Let's plot the total number of successfully ingested shows by date. Here we can see a combination of the collection's actual structure (largely due to EPG data) and non-transient failures in ingesting videos. Using this graph we were able to immediately spot a number of date ranges to run advanced diagnostic systems to examine and understand to what degree there is a legitimate reduction of videos in that period vs an ingest system failure. Already we're getting some powerful results! In all, there were 4.1M news programs in the collection.

Interestingly, our diagnostic systems failed to pick up any major systematic ingest failures around those date ranges that would explain the sharp dips in the daily show count. What if we instead plot the daily seconds of news programming airtime in the archive? This graph looks very different and shows far more stability over time. This suggests that many of the trends above are due to shifts in EPG show cutting (whether airtime is grouped into fewer longer shows or more fine-grained shorter programs) rather than monitored airtime. In all, there are 10.9B seconds (182M minutes / 3M hours) of news programming airtime in the collection.

What about total pixels analyzed by the Visual Explorer? In all, there are just over 1.056 quadrillion pixels. However, there is a strange massive outlier on December 30, 2022. What might explain it?

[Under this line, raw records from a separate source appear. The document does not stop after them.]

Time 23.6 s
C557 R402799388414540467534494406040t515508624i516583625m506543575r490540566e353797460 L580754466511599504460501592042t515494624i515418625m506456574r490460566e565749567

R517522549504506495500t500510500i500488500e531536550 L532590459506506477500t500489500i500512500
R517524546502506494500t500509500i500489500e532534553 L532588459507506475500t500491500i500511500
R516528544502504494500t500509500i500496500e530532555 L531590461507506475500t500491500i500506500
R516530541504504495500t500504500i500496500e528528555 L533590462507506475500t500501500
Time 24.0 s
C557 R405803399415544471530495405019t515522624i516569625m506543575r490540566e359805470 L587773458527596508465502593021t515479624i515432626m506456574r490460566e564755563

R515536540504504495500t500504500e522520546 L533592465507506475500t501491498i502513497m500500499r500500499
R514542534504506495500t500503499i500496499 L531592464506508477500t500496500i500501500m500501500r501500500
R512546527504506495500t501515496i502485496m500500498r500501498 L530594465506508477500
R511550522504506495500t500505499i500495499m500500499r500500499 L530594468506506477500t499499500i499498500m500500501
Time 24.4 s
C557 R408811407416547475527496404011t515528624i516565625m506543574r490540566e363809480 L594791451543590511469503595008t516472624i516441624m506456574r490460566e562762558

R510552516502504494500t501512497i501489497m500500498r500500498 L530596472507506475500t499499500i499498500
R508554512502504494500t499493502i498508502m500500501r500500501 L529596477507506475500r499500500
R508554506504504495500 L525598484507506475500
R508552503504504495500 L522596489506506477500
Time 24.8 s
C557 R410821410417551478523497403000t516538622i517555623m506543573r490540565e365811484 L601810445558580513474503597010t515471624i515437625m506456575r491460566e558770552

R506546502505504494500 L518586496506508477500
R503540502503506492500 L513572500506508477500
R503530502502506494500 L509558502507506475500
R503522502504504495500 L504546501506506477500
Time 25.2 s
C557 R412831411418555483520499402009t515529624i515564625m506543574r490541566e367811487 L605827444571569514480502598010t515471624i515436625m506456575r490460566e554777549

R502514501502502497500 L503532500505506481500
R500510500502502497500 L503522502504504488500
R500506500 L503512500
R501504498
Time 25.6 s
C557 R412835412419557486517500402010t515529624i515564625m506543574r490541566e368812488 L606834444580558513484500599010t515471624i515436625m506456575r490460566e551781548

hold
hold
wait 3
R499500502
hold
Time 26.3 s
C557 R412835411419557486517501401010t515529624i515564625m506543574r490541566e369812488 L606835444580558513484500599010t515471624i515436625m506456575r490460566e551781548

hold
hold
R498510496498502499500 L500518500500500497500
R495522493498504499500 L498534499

Let's modify our query to return the complete inventory of shows from that day and sort by VE pixel count:

select rowkey,
JSON_EXTRACT_SCALAR(DOWN, '$.durSec') sec,
(
  (CAST(JSON_EXTRACT_SCALAR(DOWN, '$.durSec') AS FLOAT64) / 4) * 
  CAST(JSON_EXTRACT_SCALAR(DOWN, '$.height') AS FLOAT64) * 
  CAST(JSON_EXTRACT_SCALAR(DOWN, '$.width') AS FLOAT64)
) AS pixels,
DOWN FROM (
SELECT  
rowkey, ( select array(select value from unnest(cell))[OFFSET(0)]  from unnest(cf.column) where name in ('DOWN') ) DOWN
 FROM `[YOURPROJECTID].bigtableconnections.digtwin` where rowkey like '20211230%' 
) WHERE DOWN like '%DOWNLOADED_SUCCESS%' order by pixels desc

Immediately, the outlier becomes clear. A series of corrupt broadcasts that were not flagged as corrupt by the derivation process. One broadcast reports that it is 3.5 hours long when it actually represents only 30 minutes of programming, but most critically, its metadata reports that the video signal is 22,702 pixels wide by 12,768 pixels high – an impossibly high resolution for a channel that ordinarily broadcasts in standard HD.

Using a similar approach, we can run any kind of aggregation, analysis or filtering imaginable.